USD/MXN continues unfolding a leg higher, probably the “c wave” of a bullish “abc” pattern, which began at the October 14 swing low.
Wave c will probably reach the Fibonacci 61.8% of the length of wave “a”, giving an upside target of 20.29.
USD/MXN is probably in an uptrend on a short, medium and long-term basis and is trading in a rising channel. Given the technical dictum “the trend is your friend,” the odds favor a continuation higher.
The original break above 19.83 (October 1 high) already confirmed a move up, with a target in the vicinity of the September 10 high at 20.13, which has now been met.
The Mexican Peso (MXN) is the most traded currency among its Latin American peers. Its value is broadly determined by the performance of the Mexican economy, the country’s central bank’s policy, the amount of foreign investment in the country and even the levels of remittances sent by Mexicans who live abroad, particularly in the United States. Geopolitical trends can also move MXN: for example, the process of nearshoring – or the decision by some firms to relocate manufacturing capacity and supply chains closer to their home countries – is also seen as a catalyst for the Mexican currency as the country is considered a key manufacturing hub in the American continent. Another catalyst for MXN is Oil prices as Mexico is a key exporter of the commodity.
The main objective of Mexico’s central bank, also known as Banxico, is to maintain inflation at low and stable levels (at or close to its target of 3%, the midpoint in a tolerance band of between 2% and 4%). To this end, the bank sets an appropriate level of interest rates. When inflation is too high, Banxico will attempt to tame it by raising interest rates, making it more expensive for households and businesses to borrow money, thus cooling demand and the overall economy. Higher interest rates are generally positive for the Mexican Peso (MXN) as they lead to higher yields, making the country a more attractive place for investors. On the contrary, lower interest rates tend to weaken MXN.
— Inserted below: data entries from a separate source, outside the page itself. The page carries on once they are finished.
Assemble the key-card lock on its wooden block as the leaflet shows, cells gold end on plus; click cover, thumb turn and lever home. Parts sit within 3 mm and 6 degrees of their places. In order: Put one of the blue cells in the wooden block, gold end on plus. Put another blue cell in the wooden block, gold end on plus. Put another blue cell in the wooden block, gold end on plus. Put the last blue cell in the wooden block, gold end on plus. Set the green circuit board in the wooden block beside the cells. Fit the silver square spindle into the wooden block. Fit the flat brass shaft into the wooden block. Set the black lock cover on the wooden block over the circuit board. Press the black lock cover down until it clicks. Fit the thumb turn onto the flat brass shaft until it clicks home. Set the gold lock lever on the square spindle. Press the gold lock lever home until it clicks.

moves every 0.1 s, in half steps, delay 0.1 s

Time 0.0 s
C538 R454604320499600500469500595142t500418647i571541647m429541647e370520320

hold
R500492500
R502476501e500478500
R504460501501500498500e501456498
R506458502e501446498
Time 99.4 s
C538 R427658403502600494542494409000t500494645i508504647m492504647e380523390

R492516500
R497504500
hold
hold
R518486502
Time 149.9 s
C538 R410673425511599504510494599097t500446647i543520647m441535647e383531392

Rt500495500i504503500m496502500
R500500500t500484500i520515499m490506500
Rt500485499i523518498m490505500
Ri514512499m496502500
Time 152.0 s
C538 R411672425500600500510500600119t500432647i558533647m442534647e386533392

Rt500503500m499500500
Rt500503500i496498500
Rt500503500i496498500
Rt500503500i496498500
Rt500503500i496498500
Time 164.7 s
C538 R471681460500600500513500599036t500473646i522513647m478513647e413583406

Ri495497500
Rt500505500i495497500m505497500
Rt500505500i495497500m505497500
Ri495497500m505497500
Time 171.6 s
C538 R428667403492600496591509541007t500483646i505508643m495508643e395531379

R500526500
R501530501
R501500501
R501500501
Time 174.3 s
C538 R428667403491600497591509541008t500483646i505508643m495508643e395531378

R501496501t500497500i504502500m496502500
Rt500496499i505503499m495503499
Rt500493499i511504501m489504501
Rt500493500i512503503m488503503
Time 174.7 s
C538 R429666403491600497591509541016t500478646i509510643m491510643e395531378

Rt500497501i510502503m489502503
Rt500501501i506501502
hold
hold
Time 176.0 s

Macroeconomic data releases are key to assess the state of the economy and can have an impact on the Mexican Peso (MXN) valuation. A strong Mexican economy, based on high economic growth, low unemployment and high confidence is good for MXN. Not only does it attract more foreign investment but it may encourage the Bank of Mexico (Banxico) to increase interest rates, particularly if this strength comes together with elevated inflation. However, if economic data is weak, MXN is likely to depreciate.
As an emerging-market currency, the Mexican Peso (MXN) tends to strive during risk-on periods, or when investors perceive that broader market risks are low and thus are eager to engage with investments that carry a higher risk. Conversely, MXN tends to weaken at times of market turbulence or economic uncertainty as investors tend to sell higher-risk assets and flee to the more-stable safe havens.